About this EBV and Multiple Sclerosis research news
Author: Tim Mayo
Source: University of Birmingham
Contact: Tim Mayo – University of Birmingham
Image: The image is credited to Neuroscience News
Original Research: Open access.
“3 Heightened Epstein-Barr virus immunity and potential cross-reactivities in multiple sclerosis” by Graham Taylor et al. PLOS Pathogens
Abstract
3 Heightened Epstein-Barr virus immunity and potential cross-reactivities in multiple sclerosis
Background
Epstein-Barr virus (EBV) is a likely prerequisite for multiple sclerosis (MS) but the underlying mechanisms are unknown. We investigated antibody and T cell responses to EBV in persons with MS (pwMS), healthy EBV-seropositive controls (HC) and post-infectious mononucleosis (POST-IM) individuals up to 6 months after disease resolution. The ability of EBV-specific T cell responses to target antigens from the central nervous system (CNS) was also investigated.
Methods
Untreated persons with relapsing-remitting MS, POST-IM individuals and HC were, as far as possible, matched for gender, age and HLA-DRB1*15:01. EBV load was determined by qPCR, and IgG responses to key EBV antigens were determined by ELISA, immunofluorescence and Western blot, and tetanus toxoid antibody responses by multiplex bead array. EBV-specific T cell responses were determined ex vivo by intracellular cytokine staining (ICS) and cross-reactivity of in vitro-expanded responses probed against 9 novel Modified Vaccinia Ankara (MVA) viruses expressing candidate CNS autoantigens.
Results
EBV load in peripheral blood mononuclear cells (PBMC) was unchanged in pwMS compared to HC. Serologically, while tetanus toxoid responses were unchanged between groups, IgG responses to EBNA1 and virus capsid antigen (VCA) were significantly elevated (EBNA1 p = 0.0079, VCA p = 0.0298) but, importantly, IgG responses to EBNA2 and the EBNA3 family antigens were also more frequently detected in pwMS (EBNA2 p = 0.042 and EBNA3 p = 0.005).

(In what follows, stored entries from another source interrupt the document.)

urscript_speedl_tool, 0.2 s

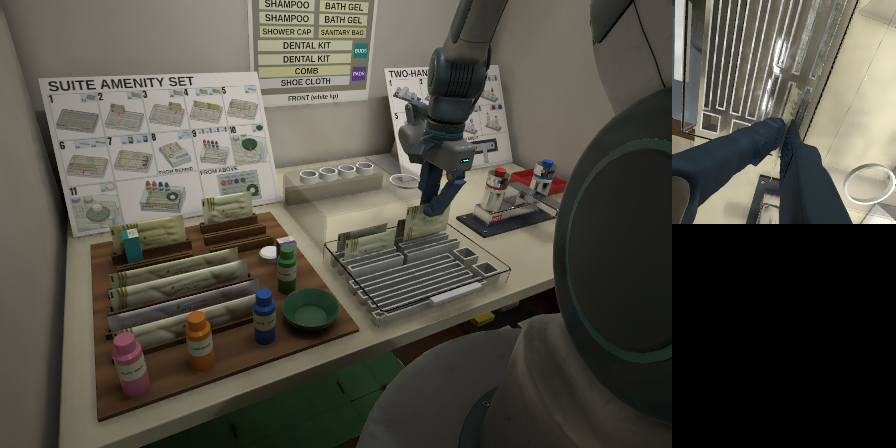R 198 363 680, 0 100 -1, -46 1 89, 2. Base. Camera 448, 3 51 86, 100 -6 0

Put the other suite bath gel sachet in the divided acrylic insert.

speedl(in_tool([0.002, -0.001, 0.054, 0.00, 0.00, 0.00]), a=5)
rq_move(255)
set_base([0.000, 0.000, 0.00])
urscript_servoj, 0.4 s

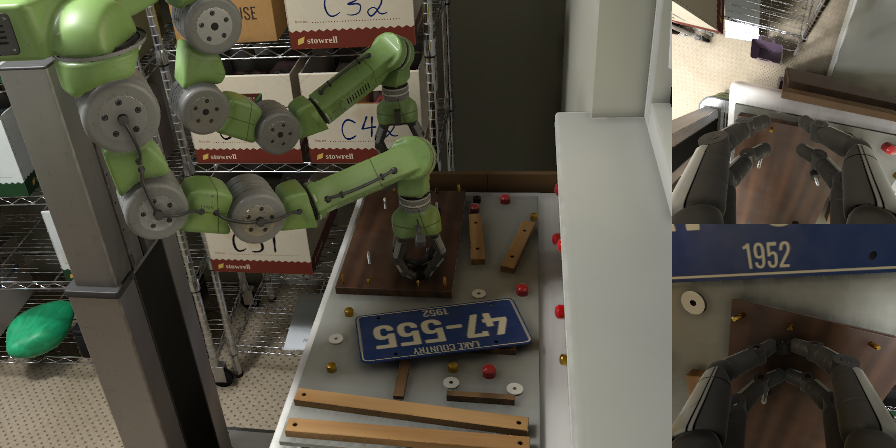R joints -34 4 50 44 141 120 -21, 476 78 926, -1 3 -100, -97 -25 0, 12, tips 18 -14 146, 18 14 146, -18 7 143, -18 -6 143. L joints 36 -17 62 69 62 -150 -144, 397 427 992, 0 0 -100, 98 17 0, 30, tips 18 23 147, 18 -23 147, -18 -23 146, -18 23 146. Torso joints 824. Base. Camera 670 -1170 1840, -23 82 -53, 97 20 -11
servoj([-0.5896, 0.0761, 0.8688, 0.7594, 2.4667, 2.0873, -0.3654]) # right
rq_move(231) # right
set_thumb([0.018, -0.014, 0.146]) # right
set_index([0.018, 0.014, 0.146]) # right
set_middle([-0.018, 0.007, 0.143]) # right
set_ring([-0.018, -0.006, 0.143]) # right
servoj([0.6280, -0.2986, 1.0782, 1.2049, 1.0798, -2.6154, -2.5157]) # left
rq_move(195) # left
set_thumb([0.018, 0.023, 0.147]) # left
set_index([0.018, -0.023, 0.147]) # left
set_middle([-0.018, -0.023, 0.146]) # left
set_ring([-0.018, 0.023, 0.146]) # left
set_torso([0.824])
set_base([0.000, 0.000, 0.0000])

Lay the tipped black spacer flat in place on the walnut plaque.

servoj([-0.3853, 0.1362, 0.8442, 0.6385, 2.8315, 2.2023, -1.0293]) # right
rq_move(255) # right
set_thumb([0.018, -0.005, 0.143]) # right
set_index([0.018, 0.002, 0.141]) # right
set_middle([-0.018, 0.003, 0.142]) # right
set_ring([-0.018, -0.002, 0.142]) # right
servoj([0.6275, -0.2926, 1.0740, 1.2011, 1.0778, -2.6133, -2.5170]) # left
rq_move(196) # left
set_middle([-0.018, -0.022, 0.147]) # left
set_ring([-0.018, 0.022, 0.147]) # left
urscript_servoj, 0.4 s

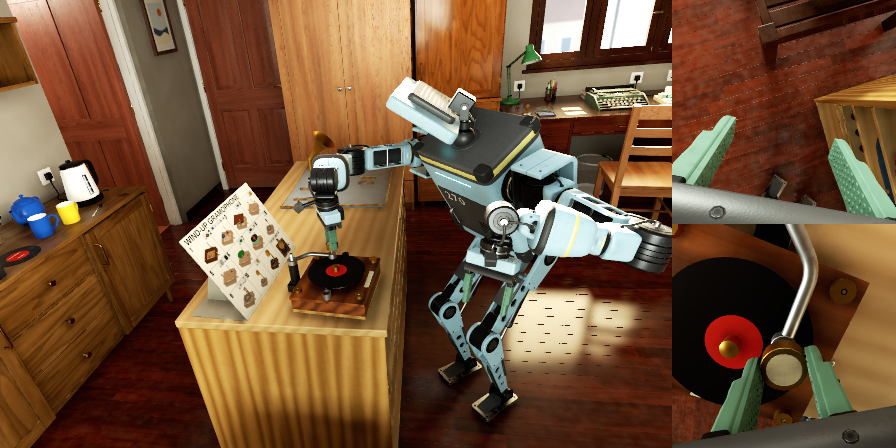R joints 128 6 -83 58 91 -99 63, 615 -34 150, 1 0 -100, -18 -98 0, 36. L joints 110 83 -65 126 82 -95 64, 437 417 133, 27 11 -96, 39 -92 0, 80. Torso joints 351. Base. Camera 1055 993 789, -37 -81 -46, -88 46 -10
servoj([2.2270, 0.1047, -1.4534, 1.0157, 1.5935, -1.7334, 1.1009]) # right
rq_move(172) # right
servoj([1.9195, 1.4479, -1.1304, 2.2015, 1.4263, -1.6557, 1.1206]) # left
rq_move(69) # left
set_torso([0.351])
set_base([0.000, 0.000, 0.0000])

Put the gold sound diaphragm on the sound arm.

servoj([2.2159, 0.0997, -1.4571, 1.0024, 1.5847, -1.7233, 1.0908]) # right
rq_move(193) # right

In ex vivo assays, T cell responses to autologous EBV-transformed B cells and to EBNA1 were largely unchanged numerically, but significantly increased IL-2 production was observed in response to certain stimuli in pwMS. EBV-specific polyclonal T cell lines from both MS and HC showed high levels of autoantigen recognition by ICS, and several neuronal proteins emerged as common targets including MOG, MBP, PLP and MOBP.
Discussion
Elevated serum EBV-specific antibody responses in the MS group were found to extend beyond EBNA1, suggesting a larger dysregulation of EBV-specific antibody responses than previously recognised. Differences in T cell responses to EBV were more difficult to discern, however stimulating EBV-expanded polyclonal T cell lines with 9 candidate CNS autoantigens revealed a high level of autoreactivity and indicate a far-reaching ability of the virus-induced T cell compartment to damage the CNS.